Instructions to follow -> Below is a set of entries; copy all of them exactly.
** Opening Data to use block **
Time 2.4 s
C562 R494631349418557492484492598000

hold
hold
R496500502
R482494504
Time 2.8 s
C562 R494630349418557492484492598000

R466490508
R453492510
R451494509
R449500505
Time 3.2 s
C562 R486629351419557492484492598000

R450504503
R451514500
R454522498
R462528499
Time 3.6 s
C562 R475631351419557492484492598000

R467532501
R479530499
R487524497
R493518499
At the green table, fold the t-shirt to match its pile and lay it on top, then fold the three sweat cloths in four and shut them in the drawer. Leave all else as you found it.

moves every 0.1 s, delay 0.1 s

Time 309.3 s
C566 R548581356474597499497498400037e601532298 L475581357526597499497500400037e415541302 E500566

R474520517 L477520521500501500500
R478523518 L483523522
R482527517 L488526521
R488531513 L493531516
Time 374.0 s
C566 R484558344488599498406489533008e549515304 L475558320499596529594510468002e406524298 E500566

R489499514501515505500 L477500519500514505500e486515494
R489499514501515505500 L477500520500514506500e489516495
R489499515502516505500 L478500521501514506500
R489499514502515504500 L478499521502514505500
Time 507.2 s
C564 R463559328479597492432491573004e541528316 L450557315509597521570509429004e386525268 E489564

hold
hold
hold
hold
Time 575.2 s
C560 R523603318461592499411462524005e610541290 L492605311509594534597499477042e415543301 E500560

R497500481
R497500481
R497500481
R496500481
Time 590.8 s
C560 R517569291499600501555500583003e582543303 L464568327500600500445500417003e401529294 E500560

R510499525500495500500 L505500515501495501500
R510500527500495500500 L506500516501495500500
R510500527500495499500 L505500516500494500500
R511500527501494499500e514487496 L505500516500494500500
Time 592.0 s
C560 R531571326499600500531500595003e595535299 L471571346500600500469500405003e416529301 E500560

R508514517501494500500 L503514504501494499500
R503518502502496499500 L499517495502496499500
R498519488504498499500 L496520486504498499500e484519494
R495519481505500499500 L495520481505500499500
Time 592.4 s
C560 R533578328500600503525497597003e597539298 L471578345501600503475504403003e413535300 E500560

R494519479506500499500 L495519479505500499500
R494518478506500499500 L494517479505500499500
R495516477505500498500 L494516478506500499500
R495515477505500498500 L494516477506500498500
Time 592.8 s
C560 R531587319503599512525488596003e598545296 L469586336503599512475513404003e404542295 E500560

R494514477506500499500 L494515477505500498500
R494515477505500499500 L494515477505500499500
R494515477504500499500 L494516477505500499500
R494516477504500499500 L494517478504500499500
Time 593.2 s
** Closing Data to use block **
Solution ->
Time 2.4 s
C562 R494631349418557492484492598000

hold
hold
R496500502
R482494504
Time 2.8 s
C562 R494630349418557492484492598000

R466490508
R453492510
R451494509
R449500505
Time 3.2 s
C562 R486629351419557492484492598000

R450504503
R451514500
R454522498
R462528499
Time 3.6 s
C562 R475631351419557492484492598000

R467532501
R479530499
R487524497
R493518499
At the green table, fold the t-shirt to match its pile and lay it on top, then fold the three sweat cloths in four and shut them in the drawer. Leave all else as you found it.

moves every 0.1 s, delay 0.1 s

Time 309.3 s
C566 R548581356474597499497498400037e601532298 L475581357526597499497500400037e415541302 E500566

R474520517 L477520521500501500500
R478523518 L483523522
R482527517 L488526521
R488531513 L493531516
Time 374.0 s
C566 R484558344488599498406489533008e549515304 L475558320499596529594510468002e406524298 E500566

R489499514501515505500 L477500519500514505500e486515494
R489499514501515505500 L477500520500514506500e489516495
R489499515502516505500 L478500521501514506500
R489499514502515504500 L478499521502514505500
Time 507.2 s
C564 R463559328479597492432491573004e541528316 L450557315509597521570509429004e386525268 E489564

hold
hold
hold
hold
Time 575.2 s
C560 R523603318461592499411462524005e610541290 L492605311509594534597499477042e415543301 E500560

R497500481
R497500481
R497500481
R496500481
Time 590.8 s
C560 R517569291499600501555500583003e582543303 L464568327500600500445500417003e401529294 E500560

R510499525500495500500 L505500515501495501500
R510500527500495500500 L506500516501495500500
R510500527500495499500 L505500516500494500500
R511500527501494499500e514487496 L505500516500494500500
Time 592.0 s
C560 R531571326499600500531500595003e595535299 L471571346500600500469500405003e416529301 E500560

R508514517501494500500 L503514504501494499500
R503518502502496499500 L499517495502496499500
R498519488504498499500 L496520486504498499500e484519494
R495519481505500499500 L495520481505500499500
Time 592.4 s
C560 R533578328500600503525497597003e597539298 L471578345501600503475504403003e413535300 E500560

R494519479506500499500 L495519479505500499500
R494518478506500499500 L494517479505500499500
R495516477505500498500 L494516478506500499500
R495515477505500498500 L494516477506500498500
Time 592.8 s
C560 R531587319503599512525488596003e598545296 L469586336503599512475513404003e404542295 E500560

R494514477506500499500 L494515477505500498500
R494515477505500499500 L494515477505500499500
R494515477504500499500 L494516477505500499500
R494516477504500499500 L494517478504500499500
Time 593.2 s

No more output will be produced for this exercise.